3 Common Supplement MythsOctober 15, 2019| Lauren
Not sure if supplements should be part of your nutrition regime? If you’re serious about your fitness goals you should know that it takes not just the right diet plan, but also the right supplements to ensure maximum results. Despite the many benefits related to your muscle building and supplements, there are many myths surrounding their use. Keep reading to discover the truth behind these common supplement myths.
Myth #1 – A pre-workout product is just as effective as a cup of coffee.
Although coffee can deliver an energizing dose of caffeine, and caffeine has been shown to have many ergogenic benefits when it comes to your workout, including increased energy, focus and reduced time to fatigue, pre-workouts can also provide you with a few more benefits. A pre-workout supplement can deliver a blend of other performance ingredients that can work on many biochemical pathways.

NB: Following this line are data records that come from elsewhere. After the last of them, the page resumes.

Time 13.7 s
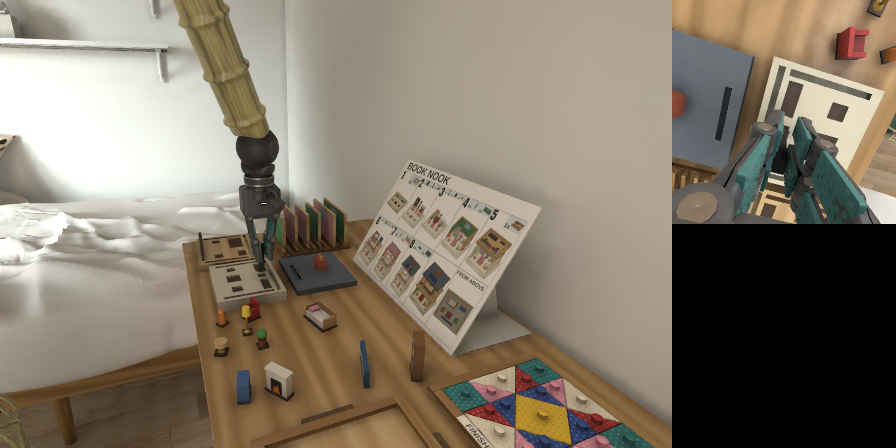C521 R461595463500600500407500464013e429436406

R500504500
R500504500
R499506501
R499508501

A proper pre-workout supplement can enhance nutrient delivery, increase performance, endurance, stimulate muscle building, improve strength, power and optimize energy during workouts.

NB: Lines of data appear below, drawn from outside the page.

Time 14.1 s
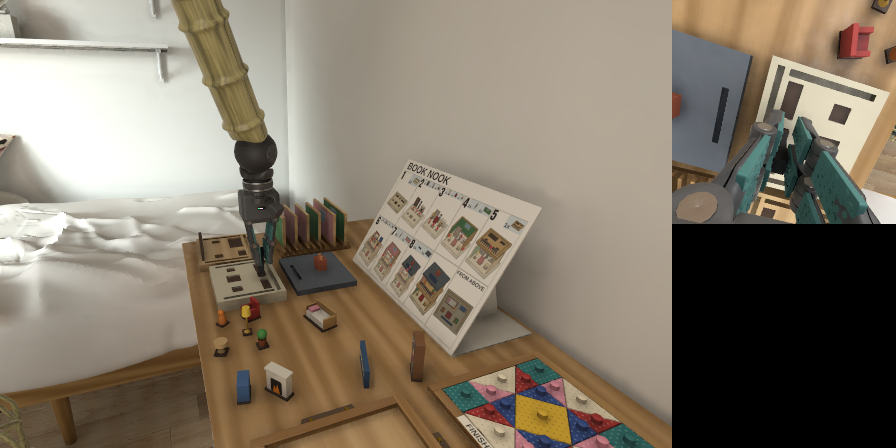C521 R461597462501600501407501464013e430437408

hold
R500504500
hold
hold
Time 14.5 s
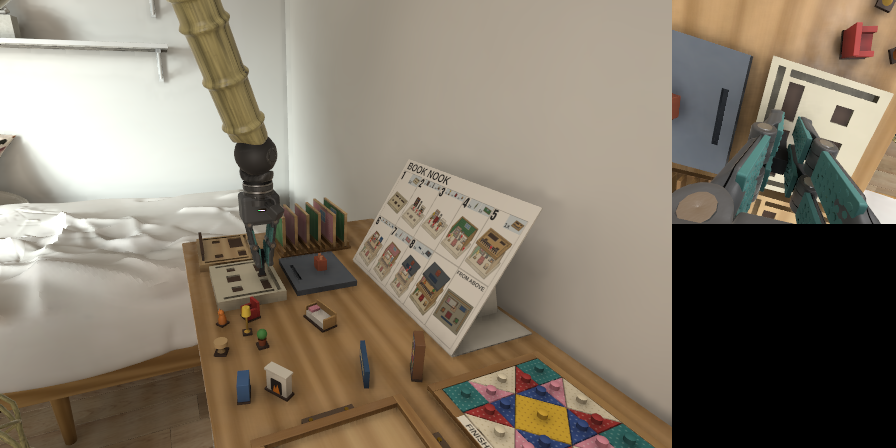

The best part about a pre-workout is that you don’t need to buy a bunch of single-ingredient supplements; many pre-workouts come packed with compounds that work on these pathways. Look for a pre-workout that contains: beta-alanine and betaine for enhanced endurance and reduced lactic acid burn out, creatine for increasing strength and muscle, citrulline for muscle pumps and adaptogens such as Rhodiola rosea for enhanced stamina.
Myth #2 – Protein powder is not necessary if you’re following a proper meal plan.

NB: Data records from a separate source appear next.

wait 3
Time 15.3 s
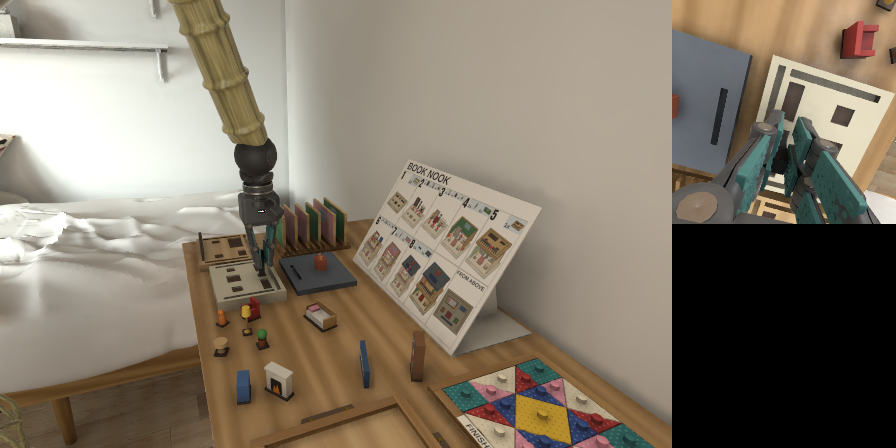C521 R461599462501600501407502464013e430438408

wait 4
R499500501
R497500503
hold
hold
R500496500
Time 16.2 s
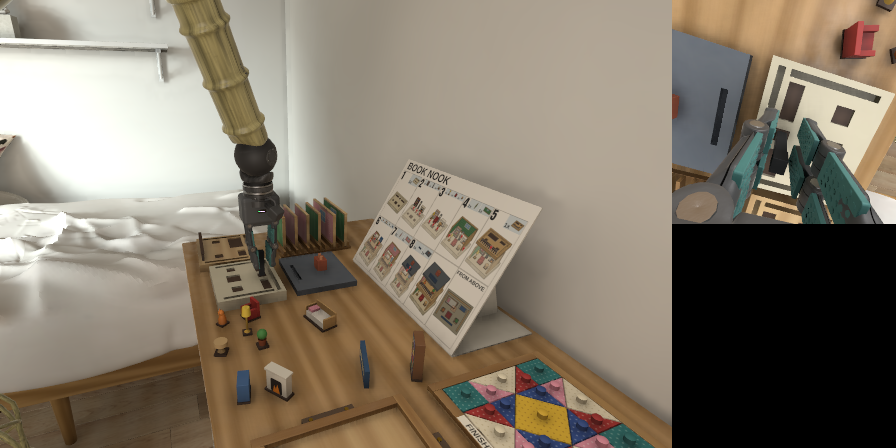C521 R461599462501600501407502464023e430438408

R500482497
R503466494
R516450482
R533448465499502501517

The truth is that eggs, chicken breasts, steak, and yogurt are all great sources of protein, and in fact, they are some of the best. They deliver all the necessary and essential amino acids you need to build and maintain a lean body, but protein powder does too. Both whey and casein protein powder are derived from dairy protein. Dairy protein has a higher biological value over many foods including chicken and eggs because it is fully absorbed and utilized by the body.
If you’re trying to add some muscle or even maintain your current muscle, you should be getting in at least 1 to 1.5 grams of protein per day per pound of muscle. Getting that much protein from food alone can be challenging; that’s where protein powder can be a convenient way to help meet your daily protein needs. Use a blended whey protein that provides a sustained release of amino acids to your muscles throughout the day. Protein powder can also be added to your favorite shakes and baked good recipes.
Myth #3 – Creatine can make you bloated and bulky!
Not true. This highly researched supplement is by far the most researched on the market. This supplement can help increase strength, performance and lean muscle mass. Creatine works by increasing the availability of energy to working muscles, which means you can train longer and push more weight. Creatine does not work on hormonal pathways of muscle building and can’t increase your level of testosterone. Creatine works by drawing water into the muscles, to help increase cell volume, this action triggers muscle hypertrophy or growth – which means even after you’ve stopped using creatine, you will retain your lean muscle gains. Use 5 grams of creatine per day either before or after workouts for a minimum of eight weeks to get the maximum benefit.